When asked when the profits from this new rubber glove business will go live, Ng said that Mah Sing forecasts that the profits will begin in its financial year ending December 31, 2021 (FY21).
As such, the group anticipates that more than 25% of its net profit in fiscal year 21 will come from the rubber gloves business, which is why it is also holding an extraordinary general meeting (EGM) to obtain shareholder approval. for the measure.
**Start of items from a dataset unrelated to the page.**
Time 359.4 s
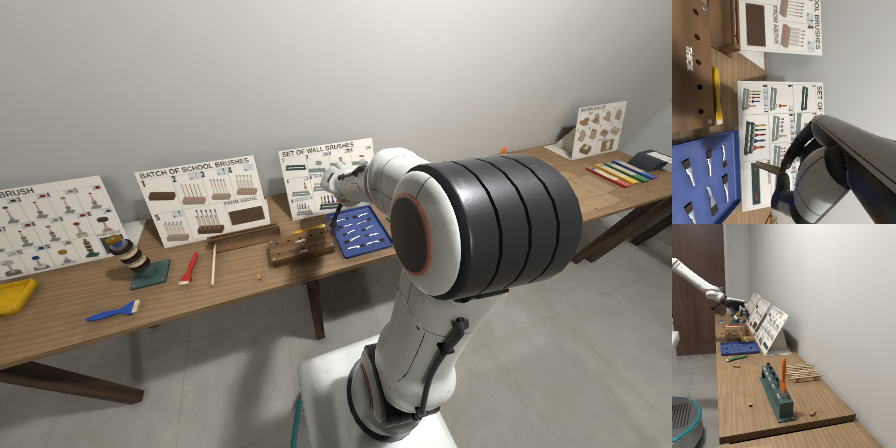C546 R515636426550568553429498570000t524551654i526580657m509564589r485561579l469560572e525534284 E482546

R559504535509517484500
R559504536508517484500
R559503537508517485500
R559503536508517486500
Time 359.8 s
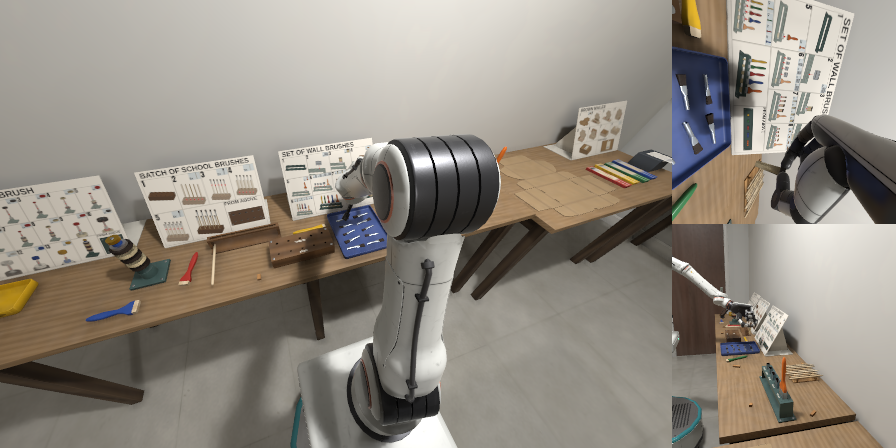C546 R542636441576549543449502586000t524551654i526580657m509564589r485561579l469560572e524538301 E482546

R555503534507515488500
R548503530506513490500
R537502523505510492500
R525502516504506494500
“This is based on the assumption that was derived as part of the feasibility study as part of this company by the plastics division,” he said.
As such, Mah Sing forecasts that 75% of its fiscal year 21 profit will come from its current plastics business and primary ownership, with 25% coming from its new rubber glove business.
Earlier during the briefing, Ng noted that spot prices for rubber gloves have risen in recent months, which should also help with the glove business.
It ignored concerns about oversupply as demand for rubber gloves will continue to outpace supply.
In its current state, 95% of Mah Sing’s net profit is derived from its real estate business, with the remainder coming from its manufacturing division, which is still focused on plastics.
Mah Sing Chief Executive Officer Datuk Ho Hon Sang told the briefing that the group’s new glove manufacturing plant in Kapar, Klang, is on track to meet its planned production date of April 2021.
He explained that under Phase 1 of the plan, the group will have 12 new production lines with a maximum capacity of 3.68 billion pieces.
“The first six production lines will be on track to be operational as planned in 2Q21 (second quarter 2021), followed by another six lines expected to be ready by 3Q21,” he said.
Phase 2 of the plan will come when demand exceeds supply for Phase 1. Phase 2 involves the addition of 12 lines, increasing capacity by another 3.68 billion pieces.
Mah Sing announced that it had signed more than 60 letters of intent with potential clients. Then Ng explains that he is in the process of conducting due diligence for customers who have expressed interest, and will make contractual decisions when opening the manufacturing plant.
Average selling prices under these contracts would be determined by market forces, Ng added.
Mah Sing’s founder and managing director, Tan Sri Leong Hoy Kum, stressed that the group will continue to focus on ownership.
“The real estate market is recovering. In line with the best economic prospects in 2021, the medium and long term [is also] positive. I anticipate that the real estate market will slowly recover from the middle of next year, even now it is gradually improving, ”Leong said.
The group’s EGM on its diversification proposal will be held next Monday (December 21).
At the close of the market, Mah Sing was up three sen or 3.33% to 93 sen, valuing the group at RM2.26 billion.